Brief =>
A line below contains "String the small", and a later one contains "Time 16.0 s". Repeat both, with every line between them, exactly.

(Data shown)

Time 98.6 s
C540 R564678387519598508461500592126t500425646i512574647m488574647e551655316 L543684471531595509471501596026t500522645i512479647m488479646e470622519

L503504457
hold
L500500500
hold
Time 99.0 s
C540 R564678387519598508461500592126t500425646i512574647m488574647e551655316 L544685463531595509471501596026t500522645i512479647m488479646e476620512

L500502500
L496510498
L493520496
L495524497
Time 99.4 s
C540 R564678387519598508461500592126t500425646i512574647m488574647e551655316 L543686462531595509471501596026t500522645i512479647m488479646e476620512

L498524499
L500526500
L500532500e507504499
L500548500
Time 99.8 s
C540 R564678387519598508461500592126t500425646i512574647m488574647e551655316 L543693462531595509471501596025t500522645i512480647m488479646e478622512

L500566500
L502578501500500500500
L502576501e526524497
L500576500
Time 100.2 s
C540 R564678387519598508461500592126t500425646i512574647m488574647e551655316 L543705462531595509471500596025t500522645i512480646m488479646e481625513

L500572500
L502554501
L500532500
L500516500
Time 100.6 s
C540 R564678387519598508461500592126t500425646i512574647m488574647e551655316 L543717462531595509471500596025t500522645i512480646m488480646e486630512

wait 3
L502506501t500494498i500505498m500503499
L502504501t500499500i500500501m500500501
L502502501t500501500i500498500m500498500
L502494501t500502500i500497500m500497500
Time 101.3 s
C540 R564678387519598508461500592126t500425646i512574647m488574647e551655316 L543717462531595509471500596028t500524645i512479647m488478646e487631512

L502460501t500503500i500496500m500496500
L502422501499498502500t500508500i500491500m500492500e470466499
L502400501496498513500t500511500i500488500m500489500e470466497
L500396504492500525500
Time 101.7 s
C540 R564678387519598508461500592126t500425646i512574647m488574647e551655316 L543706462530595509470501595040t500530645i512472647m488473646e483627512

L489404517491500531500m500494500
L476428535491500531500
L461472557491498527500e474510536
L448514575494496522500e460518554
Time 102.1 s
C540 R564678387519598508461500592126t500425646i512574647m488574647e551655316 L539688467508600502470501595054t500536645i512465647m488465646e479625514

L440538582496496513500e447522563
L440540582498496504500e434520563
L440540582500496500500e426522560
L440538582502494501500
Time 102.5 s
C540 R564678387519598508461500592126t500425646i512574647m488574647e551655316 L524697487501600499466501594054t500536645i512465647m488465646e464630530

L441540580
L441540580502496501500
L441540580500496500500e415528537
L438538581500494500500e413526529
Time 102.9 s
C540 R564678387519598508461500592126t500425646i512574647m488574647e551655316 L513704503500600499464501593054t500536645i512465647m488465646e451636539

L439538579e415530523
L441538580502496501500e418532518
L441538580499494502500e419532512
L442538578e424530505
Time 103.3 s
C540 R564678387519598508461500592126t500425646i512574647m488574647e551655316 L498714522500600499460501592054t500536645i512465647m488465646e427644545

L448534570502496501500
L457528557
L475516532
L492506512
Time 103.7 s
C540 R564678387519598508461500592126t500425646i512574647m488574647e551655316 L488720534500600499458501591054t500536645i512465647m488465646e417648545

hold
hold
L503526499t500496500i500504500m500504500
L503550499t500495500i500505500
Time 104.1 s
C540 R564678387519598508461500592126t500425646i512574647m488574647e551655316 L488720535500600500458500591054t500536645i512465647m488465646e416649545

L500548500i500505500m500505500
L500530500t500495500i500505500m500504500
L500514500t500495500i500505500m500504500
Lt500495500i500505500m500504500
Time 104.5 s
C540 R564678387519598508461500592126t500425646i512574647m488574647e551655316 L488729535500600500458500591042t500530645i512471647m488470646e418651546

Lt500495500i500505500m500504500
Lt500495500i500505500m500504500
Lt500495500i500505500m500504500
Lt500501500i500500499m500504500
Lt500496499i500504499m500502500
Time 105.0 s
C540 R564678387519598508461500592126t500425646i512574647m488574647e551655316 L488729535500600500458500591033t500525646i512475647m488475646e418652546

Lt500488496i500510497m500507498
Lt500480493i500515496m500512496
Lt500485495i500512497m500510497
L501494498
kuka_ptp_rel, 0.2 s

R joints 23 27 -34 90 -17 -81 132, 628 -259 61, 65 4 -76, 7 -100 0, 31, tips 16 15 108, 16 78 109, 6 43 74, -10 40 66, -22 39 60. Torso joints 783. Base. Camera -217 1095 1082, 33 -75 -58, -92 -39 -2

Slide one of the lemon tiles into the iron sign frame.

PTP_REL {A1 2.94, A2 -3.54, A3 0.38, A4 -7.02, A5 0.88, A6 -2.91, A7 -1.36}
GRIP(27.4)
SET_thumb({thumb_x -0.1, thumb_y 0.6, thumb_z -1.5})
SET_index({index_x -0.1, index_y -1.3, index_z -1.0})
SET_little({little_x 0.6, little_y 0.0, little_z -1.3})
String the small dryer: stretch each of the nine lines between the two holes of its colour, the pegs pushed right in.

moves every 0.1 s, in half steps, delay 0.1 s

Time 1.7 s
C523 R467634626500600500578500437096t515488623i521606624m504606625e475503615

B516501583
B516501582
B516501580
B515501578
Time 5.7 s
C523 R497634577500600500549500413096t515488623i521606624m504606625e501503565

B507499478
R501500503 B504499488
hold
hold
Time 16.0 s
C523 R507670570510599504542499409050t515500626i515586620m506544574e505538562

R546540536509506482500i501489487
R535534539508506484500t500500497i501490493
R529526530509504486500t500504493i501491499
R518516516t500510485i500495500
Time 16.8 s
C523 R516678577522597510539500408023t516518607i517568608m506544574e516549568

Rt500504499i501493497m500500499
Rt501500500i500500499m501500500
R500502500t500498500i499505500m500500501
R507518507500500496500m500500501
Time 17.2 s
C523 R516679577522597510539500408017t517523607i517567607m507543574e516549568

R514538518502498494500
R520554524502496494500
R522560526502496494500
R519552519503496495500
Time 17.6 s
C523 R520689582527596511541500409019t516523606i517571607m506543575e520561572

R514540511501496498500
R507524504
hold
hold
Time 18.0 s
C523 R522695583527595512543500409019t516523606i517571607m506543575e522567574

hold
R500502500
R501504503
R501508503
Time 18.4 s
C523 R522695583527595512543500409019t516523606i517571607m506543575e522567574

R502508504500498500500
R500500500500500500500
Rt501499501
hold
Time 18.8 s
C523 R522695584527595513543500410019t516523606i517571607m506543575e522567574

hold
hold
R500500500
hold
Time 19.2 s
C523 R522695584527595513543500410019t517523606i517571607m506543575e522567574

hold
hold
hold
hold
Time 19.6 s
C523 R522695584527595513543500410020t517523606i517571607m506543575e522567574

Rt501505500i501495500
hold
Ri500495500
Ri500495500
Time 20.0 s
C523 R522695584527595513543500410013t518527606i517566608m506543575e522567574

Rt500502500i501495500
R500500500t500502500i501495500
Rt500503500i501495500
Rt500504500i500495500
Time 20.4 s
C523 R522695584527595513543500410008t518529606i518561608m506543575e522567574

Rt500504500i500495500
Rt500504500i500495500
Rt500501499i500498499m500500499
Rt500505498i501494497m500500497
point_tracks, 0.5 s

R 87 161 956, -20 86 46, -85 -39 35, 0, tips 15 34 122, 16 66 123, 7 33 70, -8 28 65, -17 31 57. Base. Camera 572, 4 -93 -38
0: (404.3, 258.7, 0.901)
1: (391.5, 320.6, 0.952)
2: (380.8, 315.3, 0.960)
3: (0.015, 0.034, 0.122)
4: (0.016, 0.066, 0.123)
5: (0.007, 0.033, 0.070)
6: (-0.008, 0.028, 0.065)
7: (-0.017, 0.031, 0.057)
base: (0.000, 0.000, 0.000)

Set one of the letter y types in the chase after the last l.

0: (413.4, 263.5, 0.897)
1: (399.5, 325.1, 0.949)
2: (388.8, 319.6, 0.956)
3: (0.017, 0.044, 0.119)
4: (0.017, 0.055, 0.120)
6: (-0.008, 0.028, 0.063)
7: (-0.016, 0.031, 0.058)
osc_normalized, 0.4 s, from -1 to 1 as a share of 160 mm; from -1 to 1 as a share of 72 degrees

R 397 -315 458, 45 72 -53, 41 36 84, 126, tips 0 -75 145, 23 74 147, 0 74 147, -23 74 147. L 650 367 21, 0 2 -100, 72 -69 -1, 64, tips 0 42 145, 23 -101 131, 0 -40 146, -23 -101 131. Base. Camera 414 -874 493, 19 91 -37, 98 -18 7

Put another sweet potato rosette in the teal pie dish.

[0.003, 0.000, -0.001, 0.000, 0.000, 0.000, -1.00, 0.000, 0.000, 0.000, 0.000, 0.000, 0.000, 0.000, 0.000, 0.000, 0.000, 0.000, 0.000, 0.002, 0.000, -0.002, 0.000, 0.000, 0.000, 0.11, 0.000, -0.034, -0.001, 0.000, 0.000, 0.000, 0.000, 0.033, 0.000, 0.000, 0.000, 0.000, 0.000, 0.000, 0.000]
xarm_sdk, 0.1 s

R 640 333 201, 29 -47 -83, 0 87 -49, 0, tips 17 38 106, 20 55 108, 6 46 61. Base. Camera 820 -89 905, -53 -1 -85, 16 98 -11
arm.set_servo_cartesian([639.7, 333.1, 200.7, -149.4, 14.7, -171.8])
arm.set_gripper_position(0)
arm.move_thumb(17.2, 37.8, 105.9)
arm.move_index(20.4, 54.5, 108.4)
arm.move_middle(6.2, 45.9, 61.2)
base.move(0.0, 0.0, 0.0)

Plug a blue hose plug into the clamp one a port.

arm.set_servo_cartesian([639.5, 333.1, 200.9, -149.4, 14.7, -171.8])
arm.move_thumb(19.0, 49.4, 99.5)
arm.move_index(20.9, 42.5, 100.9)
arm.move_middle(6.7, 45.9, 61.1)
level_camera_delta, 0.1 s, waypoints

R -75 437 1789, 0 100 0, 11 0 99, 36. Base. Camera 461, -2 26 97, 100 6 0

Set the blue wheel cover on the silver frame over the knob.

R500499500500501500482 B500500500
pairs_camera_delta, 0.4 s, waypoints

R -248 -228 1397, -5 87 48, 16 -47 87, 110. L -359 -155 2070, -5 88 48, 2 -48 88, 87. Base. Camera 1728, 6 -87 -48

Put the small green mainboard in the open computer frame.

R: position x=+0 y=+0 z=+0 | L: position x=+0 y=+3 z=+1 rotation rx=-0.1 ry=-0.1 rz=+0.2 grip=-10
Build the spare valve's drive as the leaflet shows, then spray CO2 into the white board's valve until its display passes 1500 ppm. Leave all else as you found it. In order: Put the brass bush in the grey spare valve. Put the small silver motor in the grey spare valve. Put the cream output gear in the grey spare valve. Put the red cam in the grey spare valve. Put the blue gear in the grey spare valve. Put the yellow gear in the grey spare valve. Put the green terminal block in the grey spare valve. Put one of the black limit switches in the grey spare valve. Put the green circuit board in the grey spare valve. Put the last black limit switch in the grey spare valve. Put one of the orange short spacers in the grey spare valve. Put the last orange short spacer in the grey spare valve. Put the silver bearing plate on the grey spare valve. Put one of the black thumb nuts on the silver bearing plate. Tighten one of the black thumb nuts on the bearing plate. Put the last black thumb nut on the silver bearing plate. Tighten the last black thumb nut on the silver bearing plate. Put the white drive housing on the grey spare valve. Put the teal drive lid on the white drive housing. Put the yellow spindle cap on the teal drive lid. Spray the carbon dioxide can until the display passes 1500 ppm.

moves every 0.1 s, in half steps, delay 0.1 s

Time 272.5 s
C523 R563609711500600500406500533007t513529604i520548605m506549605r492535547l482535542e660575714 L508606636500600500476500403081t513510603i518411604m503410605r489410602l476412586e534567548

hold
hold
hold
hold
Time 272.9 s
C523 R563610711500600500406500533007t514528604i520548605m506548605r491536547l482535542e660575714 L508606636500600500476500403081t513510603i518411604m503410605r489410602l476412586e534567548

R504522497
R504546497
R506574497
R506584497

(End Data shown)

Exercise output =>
String the small dryer: stretch each of the nine lines between the two holes of its colour, the pegs pushed right in.

moves every 0.1 s, in half steps, delay 0.1 s

Time 1.7 s
C523 R467634626500600500578500437096t515488623i521606624m504606625e475503615

B516501583
B516501582
B516501580
B515501578
Time 5.7 s
C523 R497634577500600500549500413096t515488623i521606624m504606625e501503565

B507499478
R501500503 B504499488
hold
hold
Time 16.0 s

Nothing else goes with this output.